Thesis: Joint demosaicing and unmixing of multispectral images

I did my thesis in the LISIC lab at ULCO University under the supervision of Prof. Matthieu Puigt and Prof. Gilles Roussel.

In this work, we consider images sensed by a miniaturized multispectral (MS) snapshot camera. Contrary to classical RGB cameras, MS imaging allows for observing a scene on tens of different wavelengths, allowing a much more precise analysis of the observed content.

While most MS cameras require a scan to generate an image, snapshot MS cameras can instantaneously provide images or even videos. When the camera is miniaturized, instead of a 3D data cube, it gets a 2D image, each pixel being associated with a filtered version of the theoretical spectrum it should acquire. Post-processing, called “demosaicing”, is then necessary to reconstruct a data cube. Furthermore, in each pixel of the image, the observed spectrum can be considered as a mixture of spectra of pure materials present in the pixel. Estimating these spectra, named endmembers as well as their spatial distribution (named abundances), is called “unmixing’’. While a classical pipeline to process MS snapshot images is to first demosaice and then unmix the data, the work introduced in this thesis explores alternative strategies in which demosaicing and unmixing are jointly performed. Extending classical assumptions met in sparse component analysis and in remote sensing MS unmixing, we propose two different frameworks to restore and unmix the acquired scene, based on low-rank matrix completion and deconvolution, respectively, the latter being specifically designed for Fabry-Perot filters used in the considered camera. The four proposed methods exhibit a far better unmixing enhancement than the variants they extend when the latter are applied to demosaiced data. Still, they allow a similar demosaicing performance as state-of-the-art methods.

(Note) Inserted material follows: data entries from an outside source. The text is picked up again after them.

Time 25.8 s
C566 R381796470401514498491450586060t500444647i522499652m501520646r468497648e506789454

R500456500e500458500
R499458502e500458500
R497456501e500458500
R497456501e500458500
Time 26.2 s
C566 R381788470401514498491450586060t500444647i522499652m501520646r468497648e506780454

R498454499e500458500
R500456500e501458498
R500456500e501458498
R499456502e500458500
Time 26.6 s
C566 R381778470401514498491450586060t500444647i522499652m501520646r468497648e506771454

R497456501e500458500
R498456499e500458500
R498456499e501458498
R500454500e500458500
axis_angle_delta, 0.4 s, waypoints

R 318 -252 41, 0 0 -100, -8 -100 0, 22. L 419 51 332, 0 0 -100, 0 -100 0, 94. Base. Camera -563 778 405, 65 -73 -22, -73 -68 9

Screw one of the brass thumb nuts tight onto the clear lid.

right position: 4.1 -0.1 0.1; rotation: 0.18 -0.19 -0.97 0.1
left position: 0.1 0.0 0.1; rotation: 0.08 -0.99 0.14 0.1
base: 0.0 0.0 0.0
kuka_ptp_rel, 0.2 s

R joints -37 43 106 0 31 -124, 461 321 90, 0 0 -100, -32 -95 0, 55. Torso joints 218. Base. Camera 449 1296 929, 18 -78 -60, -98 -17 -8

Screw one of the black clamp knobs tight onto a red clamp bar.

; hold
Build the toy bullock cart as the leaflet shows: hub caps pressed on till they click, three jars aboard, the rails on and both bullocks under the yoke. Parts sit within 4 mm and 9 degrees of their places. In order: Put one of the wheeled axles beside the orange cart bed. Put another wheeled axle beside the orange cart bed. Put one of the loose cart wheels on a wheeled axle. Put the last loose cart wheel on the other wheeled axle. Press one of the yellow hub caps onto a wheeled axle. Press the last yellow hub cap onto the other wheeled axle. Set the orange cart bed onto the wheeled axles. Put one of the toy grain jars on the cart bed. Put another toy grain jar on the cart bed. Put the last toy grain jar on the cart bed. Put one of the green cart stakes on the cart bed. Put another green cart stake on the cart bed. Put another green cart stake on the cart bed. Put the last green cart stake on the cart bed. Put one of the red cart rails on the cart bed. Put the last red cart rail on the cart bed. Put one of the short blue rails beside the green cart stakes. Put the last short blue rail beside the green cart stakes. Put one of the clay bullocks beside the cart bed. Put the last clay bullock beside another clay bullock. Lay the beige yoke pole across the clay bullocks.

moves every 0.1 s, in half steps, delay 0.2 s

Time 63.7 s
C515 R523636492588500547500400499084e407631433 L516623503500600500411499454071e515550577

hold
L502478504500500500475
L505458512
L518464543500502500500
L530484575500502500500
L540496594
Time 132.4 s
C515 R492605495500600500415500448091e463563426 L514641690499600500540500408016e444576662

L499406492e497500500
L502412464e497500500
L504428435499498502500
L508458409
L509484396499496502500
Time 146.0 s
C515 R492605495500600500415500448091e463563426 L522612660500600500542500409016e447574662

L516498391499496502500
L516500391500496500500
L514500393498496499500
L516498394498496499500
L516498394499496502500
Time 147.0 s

The last part of the thesis introduces a deconvolution approach to restore the spectra of such cameras. Our contribution lies in the weights of the penalization term, which are automatically set using the entropy of the Fabry-Perot harmonics. The proposed method exhibits a better spectrum restoration than the strategy proposed by the camera manufacturer and than the classical deconvolution technique it extends.

SSI Image
SSI Image
PPID
PPID
GRMR
GRMR
KPWNMF
KPWNMF
VPWNMF
VPWNMF
FPKmeans
FPKmeans
FPVCA
FPVCA
Naive
Naive
Figure: Segmentation of a Hyko 2 database image for different unmixing methods. Demosaicing is applied to the SSI image, followed by the generation of abundance maps and subsequent segmentation. For the proposed methods (VPWNMF, KPWNMF, FPVCA, FPKmeans, and Naive), unmixing and demosaicing were jointly applied.

Master’s Work: Evaluating Fog Computing Scheduling and Placement Algorithms.

My Master’s degree in Computer Engineering / Networks and Computer Systems was completed at Latakia University( Tishreen University before 2025), Latakia, Syria, following a one-year coursework phase and two years of research, a standard path before pursuing a PhD in the country. My research focused on Fog Computing technologies, specifically evaluating algorithms for placement and scheduling of real-time IoT applications. The methods were tested in a simulated smart city, where analysis of eight placement policies demonstrated that HAFA and iFogStor-G approaches provided optimal service times and reduced cloud processor usage.